As the data we require sits in two different files, there is some preparation to do before plotting.
The below loads the key pass (df) and shot (df1) data and adds to a data frame.
From here, I selected the columns we require in both dataframes (df = Player, X90s, and KP) and df1 = Player, Sh.90. Finally, I combined the two data frames using left_join before filtering players that have only played >5 90s.
View(all.data) should return 4 columns of Player, KP, X90s and Sh.90
Now that we have the numbers we require in one place, we can move on to plotting. Personally, I like to throw a quick scatter together as it gives a quick overview - plus I tend to need something visual for it to sink in!
Anyway, ggplot to throw a scatter together. You can make it as fancy as you like, I just use geom_point and ggrepel.
Following this, we will just focus on shot assists. A very quick look at the scatter and in the bottom right we can see the players which produce the top shot assists P90 in the league.
We can take this a step further by doing a quick dplyr filter of the top 9 players. The code:
##find top 9 key passers
all.data=all.data%>%
select(Player, KP)%>%
arrange(-KP)%>%
top_n(9)
The above selects the 'Player' and 'KP' column, arranges from highest to lowest (the minus sign arranges high to low), before only showing the top 9 players. You can obviously play around with the number, I just chose 9 for ease of plotting later. Your all.data show now look like below:
So thats the preliminary filter complete. We now know the top 9 shot assist WSL players. You could obviously do a filter on the fbref site, but where's the coding fun in that?
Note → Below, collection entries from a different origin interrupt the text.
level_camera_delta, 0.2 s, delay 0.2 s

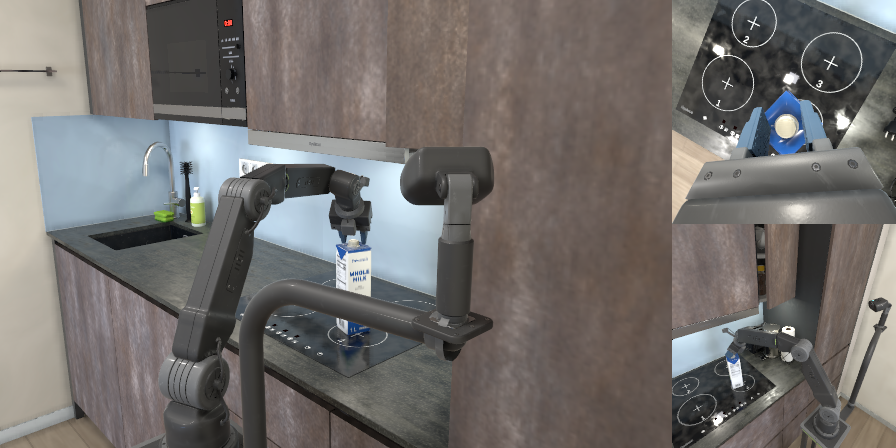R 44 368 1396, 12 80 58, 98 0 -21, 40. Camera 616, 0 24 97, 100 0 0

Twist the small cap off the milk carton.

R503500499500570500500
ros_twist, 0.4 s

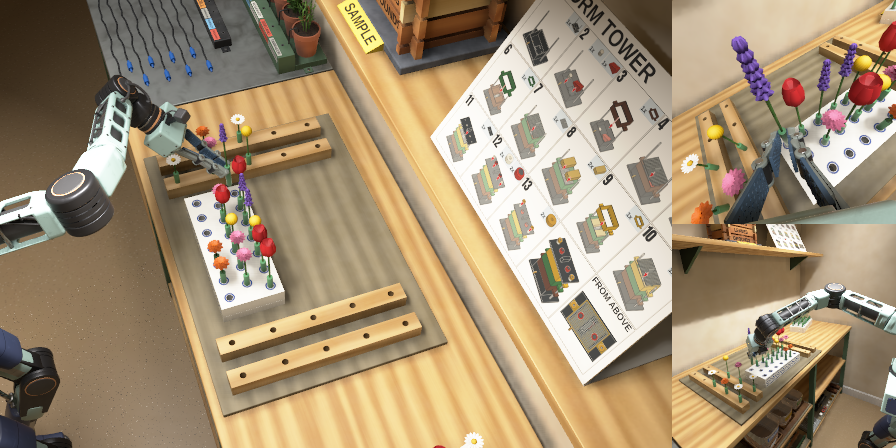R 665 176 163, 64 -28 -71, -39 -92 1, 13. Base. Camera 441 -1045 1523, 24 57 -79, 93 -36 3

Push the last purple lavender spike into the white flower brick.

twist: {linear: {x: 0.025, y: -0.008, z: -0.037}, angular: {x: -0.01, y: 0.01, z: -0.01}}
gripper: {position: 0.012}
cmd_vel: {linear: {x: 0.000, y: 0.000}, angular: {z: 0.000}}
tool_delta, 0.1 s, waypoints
Anyway, on to the event data. This is the same as the previous two tutorials, however I have removed the specific game filter. We will be loading in all events, from all matches in the 19/20 WSL season:
##load competitions - this season WSL
Comp<-FreeCompetitions()%>%filter(competition_id==37, season_name=="2019/2020")
##load all matches
Matches<-FreeMatches(Comp)
##load all events
StatsBombData<-StatsBombFreeEvents(MatchesDF = Matches, Parallel = T)
##clean data
StatsBombData = allclean(StatsBombData)
Using all.data that was created earlier, we have the top 9 shot assist players so can now filter the StatsBomb events.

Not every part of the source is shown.